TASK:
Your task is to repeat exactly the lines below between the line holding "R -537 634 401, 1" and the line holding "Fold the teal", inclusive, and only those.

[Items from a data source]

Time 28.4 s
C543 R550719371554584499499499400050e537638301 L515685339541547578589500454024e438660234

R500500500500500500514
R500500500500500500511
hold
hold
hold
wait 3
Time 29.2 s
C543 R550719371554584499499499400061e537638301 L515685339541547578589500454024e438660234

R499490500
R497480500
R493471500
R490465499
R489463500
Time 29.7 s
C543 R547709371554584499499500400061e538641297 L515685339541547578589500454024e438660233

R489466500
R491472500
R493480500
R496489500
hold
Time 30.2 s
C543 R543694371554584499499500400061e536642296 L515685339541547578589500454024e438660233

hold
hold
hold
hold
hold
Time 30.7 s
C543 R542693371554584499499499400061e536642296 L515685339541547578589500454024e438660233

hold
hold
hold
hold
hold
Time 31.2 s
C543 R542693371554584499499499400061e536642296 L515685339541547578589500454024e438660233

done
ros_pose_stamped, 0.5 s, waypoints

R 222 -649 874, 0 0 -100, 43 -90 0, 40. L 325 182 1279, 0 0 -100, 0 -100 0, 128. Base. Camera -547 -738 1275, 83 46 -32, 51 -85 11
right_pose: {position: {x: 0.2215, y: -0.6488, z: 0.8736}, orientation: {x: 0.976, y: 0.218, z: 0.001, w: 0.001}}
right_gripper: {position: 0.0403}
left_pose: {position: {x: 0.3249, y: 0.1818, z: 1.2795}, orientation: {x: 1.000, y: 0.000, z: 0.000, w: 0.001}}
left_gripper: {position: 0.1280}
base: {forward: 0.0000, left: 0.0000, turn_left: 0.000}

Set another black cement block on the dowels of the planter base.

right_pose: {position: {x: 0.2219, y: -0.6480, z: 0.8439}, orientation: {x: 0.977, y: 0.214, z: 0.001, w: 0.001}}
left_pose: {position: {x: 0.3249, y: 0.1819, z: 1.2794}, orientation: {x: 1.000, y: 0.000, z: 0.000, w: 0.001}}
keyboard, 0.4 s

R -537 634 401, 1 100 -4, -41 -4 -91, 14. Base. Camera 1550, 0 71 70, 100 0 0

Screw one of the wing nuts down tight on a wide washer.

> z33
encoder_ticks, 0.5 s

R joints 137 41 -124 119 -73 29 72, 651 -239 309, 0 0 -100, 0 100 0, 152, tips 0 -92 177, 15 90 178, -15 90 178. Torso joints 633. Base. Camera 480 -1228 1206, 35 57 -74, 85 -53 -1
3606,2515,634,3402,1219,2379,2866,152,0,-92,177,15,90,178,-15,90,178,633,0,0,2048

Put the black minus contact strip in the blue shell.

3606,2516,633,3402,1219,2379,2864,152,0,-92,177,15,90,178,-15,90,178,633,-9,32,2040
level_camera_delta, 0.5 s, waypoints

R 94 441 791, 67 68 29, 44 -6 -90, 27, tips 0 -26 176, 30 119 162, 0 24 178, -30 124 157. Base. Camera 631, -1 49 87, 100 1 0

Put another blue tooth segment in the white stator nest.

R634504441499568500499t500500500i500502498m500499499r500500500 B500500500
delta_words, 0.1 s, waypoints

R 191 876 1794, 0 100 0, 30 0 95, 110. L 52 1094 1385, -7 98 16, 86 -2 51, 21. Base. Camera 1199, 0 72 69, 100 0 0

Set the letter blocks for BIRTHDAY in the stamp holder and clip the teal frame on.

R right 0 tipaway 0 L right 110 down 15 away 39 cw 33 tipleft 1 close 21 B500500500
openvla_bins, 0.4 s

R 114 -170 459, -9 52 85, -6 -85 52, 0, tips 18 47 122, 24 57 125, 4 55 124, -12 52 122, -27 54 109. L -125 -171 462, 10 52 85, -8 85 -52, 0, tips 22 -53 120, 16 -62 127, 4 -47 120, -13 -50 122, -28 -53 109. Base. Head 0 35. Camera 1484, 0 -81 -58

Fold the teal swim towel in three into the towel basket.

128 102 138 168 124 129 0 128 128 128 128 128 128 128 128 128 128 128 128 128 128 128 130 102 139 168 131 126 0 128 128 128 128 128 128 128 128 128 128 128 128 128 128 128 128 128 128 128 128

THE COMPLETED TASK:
R -537 634 401, 1 100 -4, -41 -4 -91, 14. Base. Camera 1550, 0 71 70, 100 0 0

Screw one of the wing nuts down tight on a wide washer.

> z33
encoder_ticks, 0.5 s

R joints 137 41 -124 119 -73 29 72, 651 -239 309, 0 0 -100, 0 100 0, 152, tips 0 -92 177, 15 90 178, -15 90 178. Torso joints 633. Base. Camera 480 -1228 1206, 35 57 -74, 85 -53 -1
3606,2515,634,3402,1219,2379,2866,152,0,-92,177,15,90,178,-15,90,178,633,0,0,2048

Put the black minus contact strip in the blue shell.

3606,2516,633,3402,1219,2379,2864,152,0,-92,177,15,90,178,-15,90,178,633,-9,32,2040
level_camera_delta, 0.5 s, waypoints

R 94 441 791, 67 68 29, 44 -6 -90, 27, tips 0 -26 176, 30 119 162, 0 24 178, -30 124 157. Base. Camera 631, -1 49 87, 100 1 0

Put another blue tooth segment in the white stator nest.

R634504441499568500499t500500500i500502498m500499499r500500500 B500500500
delta_words, 0.1 s, waypoints

R 191 876 1794, 0 100 0, 30 0 95, 110. L 52 1094 1385, -7 98 16, 86 -2 51, 21. Base. Camera 1199, 0 72 69, 100 0 0

Set the letter blocks for BIRTHDAY in the stamp holder and clip the teal frame on.

R right 0 tipaway 0 L right 110 down 15 away 39 cw 33 tipleft 1 close 21 B500500500
openvla_bins, 0.4 s

R 114 -170 459, -9 52 85, -6 -85 52, 0, tips 18 47 122, 24 57 125, 4 55 124, -12 52 122, -27 54 109. L -125 -171 462, 10 52 85, -8 85 -52, 0, tips 22 -53 120, 16 -62 127, 4 -47 120, -13 -50 122, -28 -53 109. Base. Head 0 35. Camera 1484, 0 -81 -58

Fold the teal swim towel in three into the towel basket.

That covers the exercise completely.